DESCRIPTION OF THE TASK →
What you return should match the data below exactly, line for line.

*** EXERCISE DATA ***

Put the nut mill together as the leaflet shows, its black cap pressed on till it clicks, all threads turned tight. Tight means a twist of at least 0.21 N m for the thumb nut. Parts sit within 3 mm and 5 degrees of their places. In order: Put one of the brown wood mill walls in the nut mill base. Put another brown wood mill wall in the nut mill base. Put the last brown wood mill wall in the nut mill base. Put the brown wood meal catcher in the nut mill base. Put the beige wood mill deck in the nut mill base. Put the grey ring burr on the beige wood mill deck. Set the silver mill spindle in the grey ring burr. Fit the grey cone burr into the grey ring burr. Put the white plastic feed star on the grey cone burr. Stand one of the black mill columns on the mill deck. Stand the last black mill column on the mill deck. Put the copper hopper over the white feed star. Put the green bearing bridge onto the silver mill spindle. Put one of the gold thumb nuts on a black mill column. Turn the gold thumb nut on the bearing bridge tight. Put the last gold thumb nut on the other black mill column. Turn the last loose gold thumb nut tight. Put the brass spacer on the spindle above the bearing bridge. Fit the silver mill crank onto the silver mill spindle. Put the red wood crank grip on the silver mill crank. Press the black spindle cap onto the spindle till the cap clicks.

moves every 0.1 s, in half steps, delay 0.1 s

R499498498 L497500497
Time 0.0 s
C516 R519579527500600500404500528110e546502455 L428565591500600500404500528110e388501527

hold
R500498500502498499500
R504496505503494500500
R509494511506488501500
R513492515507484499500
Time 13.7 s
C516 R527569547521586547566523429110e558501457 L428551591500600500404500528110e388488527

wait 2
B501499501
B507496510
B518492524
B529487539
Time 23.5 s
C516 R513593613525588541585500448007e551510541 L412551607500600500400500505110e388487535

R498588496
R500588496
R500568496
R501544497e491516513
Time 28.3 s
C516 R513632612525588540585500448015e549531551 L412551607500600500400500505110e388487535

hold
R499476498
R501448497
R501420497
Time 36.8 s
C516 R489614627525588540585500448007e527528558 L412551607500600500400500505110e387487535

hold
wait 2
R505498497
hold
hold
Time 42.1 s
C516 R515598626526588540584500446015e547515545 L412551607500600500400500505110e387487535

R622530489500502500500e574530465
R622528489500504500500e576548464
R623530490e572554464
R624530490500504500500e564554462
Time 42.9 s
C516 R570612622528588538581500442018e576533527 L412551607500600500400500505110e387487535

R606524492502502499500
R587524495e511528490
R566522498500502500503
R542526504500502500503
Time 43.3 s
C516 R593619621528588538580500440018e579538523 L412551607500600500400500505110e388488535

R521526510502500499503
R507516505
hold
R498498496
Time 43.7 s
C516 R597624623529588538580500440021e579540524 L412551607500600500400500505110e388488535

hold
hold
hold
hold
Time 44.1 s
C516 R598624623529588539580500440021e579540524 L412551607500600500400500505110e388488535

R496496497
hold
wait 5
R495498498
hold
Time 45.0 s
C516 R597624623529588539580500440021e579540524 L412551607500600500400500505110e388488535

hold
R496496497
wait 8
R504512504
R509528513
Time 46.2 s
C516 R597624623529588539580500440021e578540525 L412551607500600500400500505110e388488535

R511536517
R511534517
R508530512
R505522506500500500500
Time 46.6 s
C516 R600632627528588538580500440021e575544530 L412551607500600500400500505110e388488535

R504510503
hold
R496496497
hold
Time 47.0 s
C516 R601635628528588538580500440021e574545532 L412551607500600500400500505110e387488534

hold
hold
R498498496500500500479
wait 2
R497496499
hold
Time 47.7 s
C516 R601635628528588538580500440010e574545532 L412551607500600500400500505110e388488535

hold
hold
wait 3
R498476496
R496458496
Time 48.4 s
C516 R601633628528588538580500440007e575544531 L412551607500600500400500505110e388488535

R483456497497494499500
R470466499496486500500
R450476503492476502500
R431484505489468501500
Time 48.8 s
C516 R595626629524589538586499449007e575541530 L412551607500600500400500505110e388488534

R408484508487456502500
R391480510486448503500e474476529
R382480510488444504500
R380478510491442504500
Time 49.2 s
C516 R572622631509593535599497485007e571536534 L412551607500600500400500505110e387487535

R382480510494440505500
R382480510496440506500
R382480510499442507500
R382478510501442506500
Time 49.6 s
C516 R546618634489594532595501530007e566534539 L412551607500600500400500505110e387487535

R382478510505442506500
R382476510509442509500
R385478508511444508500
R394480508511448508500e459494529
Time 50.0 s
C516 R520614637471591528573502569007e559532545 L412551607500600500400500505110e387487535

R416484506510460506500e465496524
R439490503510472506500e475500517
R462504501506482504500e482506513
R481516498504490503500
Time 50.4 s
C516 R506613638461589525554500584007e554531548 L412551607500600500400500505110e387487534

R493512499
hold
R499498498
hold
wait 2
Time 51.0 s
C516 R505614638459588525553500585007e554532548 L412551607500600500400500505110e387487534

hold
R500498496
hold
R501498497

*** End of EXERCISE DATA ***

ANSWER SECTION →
Put the nut mill together as the leaflet shows, its black cap pressed on till it clicks, all threads turned tight. Tight means a twist of at least 0.21 N m for the thumb nut. Parts sit within 3 mm and 5 degrees of their places. In order: Put one of the brown wood mill walls in the nut mill base. Put another brown wood mill wall in the nut mill base. Put the last brown wood mill wall in the nut mill base. Put the brown wood meal catcher in the nut mill base. Put the beige wood mill deck in the nut mill base. Put the grey ring burr on the beige wood mill deck. Set the silver mill spindle in the grey ring burr. Fit the grey cone burr into the grey ring burr. Put the white plastic feed star on the grey cone burr. Stand one of the black mill columns on the mill deck. Stand the last black mill column on the mill deck. Put the copper hopper over the white feed star. Put the green bearing bridge onto the silver mill spindle. Put one of the gold thumb nuts on a black mill column. Turn the gold thumb nut on the bearing bridge tight. Put the last gold thumb nut on the other black mill column. Turn the last loose gold thumb nut tight. Put the brass spacer on the spindle above the bearing bridge. Fit the silver mill crank onto the silver mill spindle. Put the red wood crank grip on the silver mill crank. Press the black spindle cap onto the spindle till the cap clicks.

moves every 0.1 s, in half steps, delay 0.1 s

R499498498 L497500497
Time 0.0 s
C516 R519579527500600500404500528110e546502455 L428565591500600500404500528110e388501527

hold
R500498500502498499500
R504496505503494500500
R509494511506488501500
R513492515507484499500
Time 13.7 s
C516 R527569547521586547566523429110e558501457 L428551591500600500404500528110e388488527

wait 2
B501499501
B507496510
B518492524
B529487539
Time 23.5 s
C516 R513593613525588541585500448007e551510541 L412551607500600500400500505110e388487535

R498588496
R500588496
R500568496
R501544497e491516513
Time 28.3 s
C516 R513632612525588540585500448015e549531551 L412551607500600500400500505110e388487535

hold
R499476498
R501448497
R501420497
Time 36.8 s
C516 R489614627525588540585500448007e527528558 L412551607500600500400500505110e387487535

hold
wait 2
R505498497
hold
hold
Time 42.1 s
C516 R515598626526588540584500446015e547515545 L412551607500600500400500505110e387487535

R622530489500502500500e574530465
R622528489500504500500e576548464
R623530490e572554464
R624530490500504500500e564554462
Time 42.9 s
C516 R570612622528588538581500442018e576533527 L412551607500600500400500505110e387487535

R606524492502502499500
R587524495e511528490
R566522498500502500503
R542526504500502500503
Time 43.3 s
C516 R593619621528588538580500440018e579538523 L412551607500600500400500505110e388488535

R521526510502500499503
R507516505
hold
R498498496
Time 43.7 s
C516 R597624623529588538580500440021e579540524 L412551607500600500400500505110e388488535

hold
hold
hold
hold
Time 44.1 s
C516 R598624623529588539580500440021e579540524 L412551607500600500400500505110e388488535

R496496497
hold
wait 5
R495498498
hold
Time 45.0 s
C516 R597624623529588539580500440021e579540524 L412551607500600500400500505110e388488535

hold
R496496497
wait 8
R504512504
R509528513
Time 46.2 s
C516 R597624623529588539580500440021e578540525 L412551607500600500400500505110e388488535

R511536517
R511534517
R508530512
R505522506500500500500
Time 46.6 s
C516 R600632627528588538580500440021e575544530 L412551607500600500400500505110e388488535

R504510503
hold
R496496497
hold
Time 47.0 s
C516 R601635628528588538580500440021e574545532 L412551607500600500400500505110e387488534

hold
hold
R498498496500500500479
wait 2
R497496499
hold
Time 47.7 s
C516 R601635628528588538580500440010e574545532 L412551607500600500400500505110e388488535

hold
hold
wait 3
R498476496
R496458496
Time 48.4 s
C516 R601633628528588538580500440007e575544531 L412551607500600500400500505110e388488535

R483456497497494499500
R470466499496486500500
R450476503492476502500
R431484505489468501500
Time 48.8 s
C516 R595626629524589538586499449007e575541530 L412551607500600500400500505110e388488534

R408484508487456502500
R391480510486448503500e474476529
R382480510488444504500
R380478510491442504500
Time 49.2 s
C516 R572622631509593535599497485007e571536534 L412551607500600500400500505110e387487535

R382480510494440505500
R382480510496440506500
R382480510499442507500
R382478510501442506500
Time 49.6 s
C516 R546618634489594532595501530007e566534539 L412551607500600500400500505110e387487535

R382478510505442506500
R382476510509442509500
R385478508511444508500
R394480508511448508500e459494529
Time 50.0 s
C516 R520614637471591528573502569007e559532545 L412551607500600500400500505110e387487535

R416484506510460506500e465496524
R439490503510472506500e475500517
R462504501506482504500e482506513
R481516498504490503500
Time 50.4 s
C516 R506613638461589525554500584007e554531548 L412551607500600500400500505110e387487534

R493512499
hold
R499498498
hold
wait 2
Time 51.0 s
C516 R505614638459588525553500585007e554532548 L412551607500600500400500505110e387487534

hold
R500498496
hold
R501498497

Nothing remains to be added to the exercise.